Марьяна не слишком любила джаз, в особенности экспериментальный — то есть громкий, немелодичный, дискомфортный. Именно такую музыку исполнял здесь (проездом из Лондона в Москву) культовый саксофонист, когда-то ленинградец, а теперь гражданин мира. Завесив лицо седыми волосами, он исторгал из своего сверкающего инструмента то кошачье мяуканье, то скрежет, и Марьяна едва могла переносить агрессивный натиск звуков, но всё же не решалась предложить Георгию уйти. Тот явно получал удовольствие от происходящего, и вспомнил о галантности только когда она, не выдержав пытки саксофоном, выбралась по лесенке на открытую площадку крыши.
На каменных плитах лежал снег, было зябко. Георгий снял пиджак, накинул ей на плечи.
— Тебе не нравится? — спросил он, глядя ей в лицо с каким-то веселым и хищным выражением. — Музыка толстых?
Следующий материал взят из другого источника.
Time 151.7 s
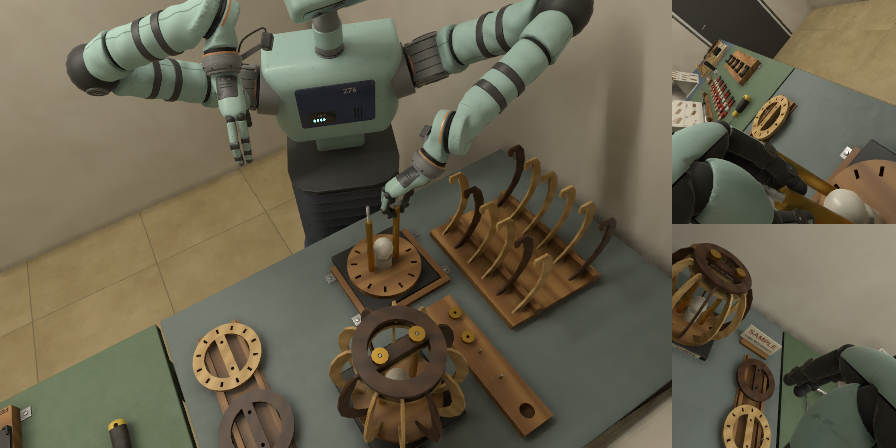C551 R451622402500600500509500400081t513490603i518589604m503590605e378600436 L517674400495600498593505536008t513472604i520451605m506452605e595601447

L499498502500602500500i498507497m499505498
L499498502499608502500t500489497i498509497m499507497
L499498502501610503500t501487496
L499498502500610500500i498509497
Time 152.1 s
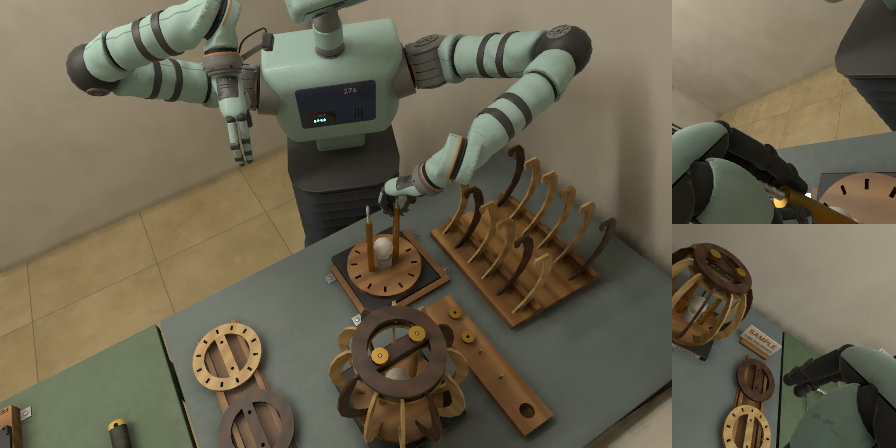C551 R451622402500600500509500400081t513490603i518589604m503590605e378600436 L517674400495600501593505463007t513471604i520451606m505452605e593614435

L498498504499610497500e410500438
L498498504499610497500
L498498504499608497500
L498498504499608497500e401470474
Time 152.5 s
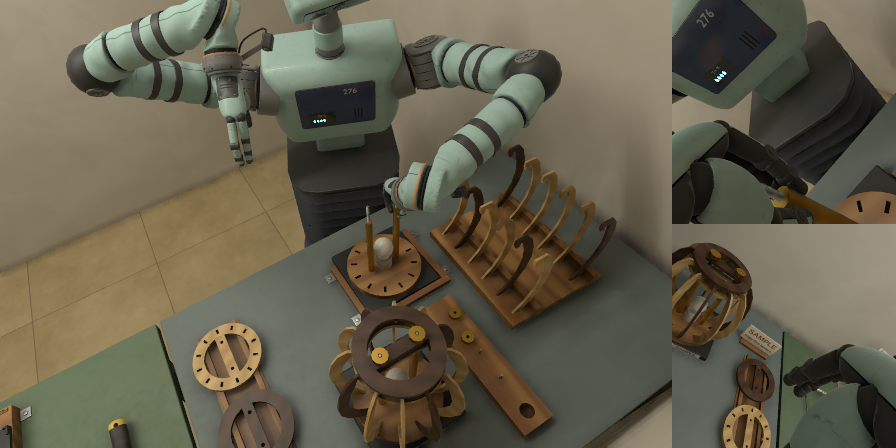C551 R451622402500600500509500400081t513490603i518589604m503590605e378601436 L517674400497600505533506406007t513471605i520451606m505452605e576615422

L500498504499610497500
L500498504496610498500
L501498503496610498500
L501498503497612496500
— Нет, нравится, но слишком громко и накурено, — соврала она, обходя инсталляцию, сваренную из стальных листов и напоминающую гигантский кактус. — Но ты, если хочешь…
Они как раз зашли за выступ конструкции, скрывшись от посторонних глаз.
— Чего я хочу, так это тебя, — заявил он, резким движением привлекая её к себе.
Марьяна давно ожидала этой минуты, но всё равно задохнулась от удивления, когда его пахнущие алкоголем губы влажно прижались к её рту. Его поцелуй — нагловатый, властный, хозяйский — был словно глоток кипятка. Если бы он не держал её, крепко обхватив руками, она бы пошатнулась — так сильно у неё закружилась голова.
— Ух, — сказал он, отрываясь от её губ, но не разжимая объятий, — всё, поедем ко мне.
— Нет, я не могу, — как-то глупо возразила она, высвобождаясь, поправляя блузку, делая множество лишних суетливых движений.
Он снова взял её за плечи, заглянул в лицо.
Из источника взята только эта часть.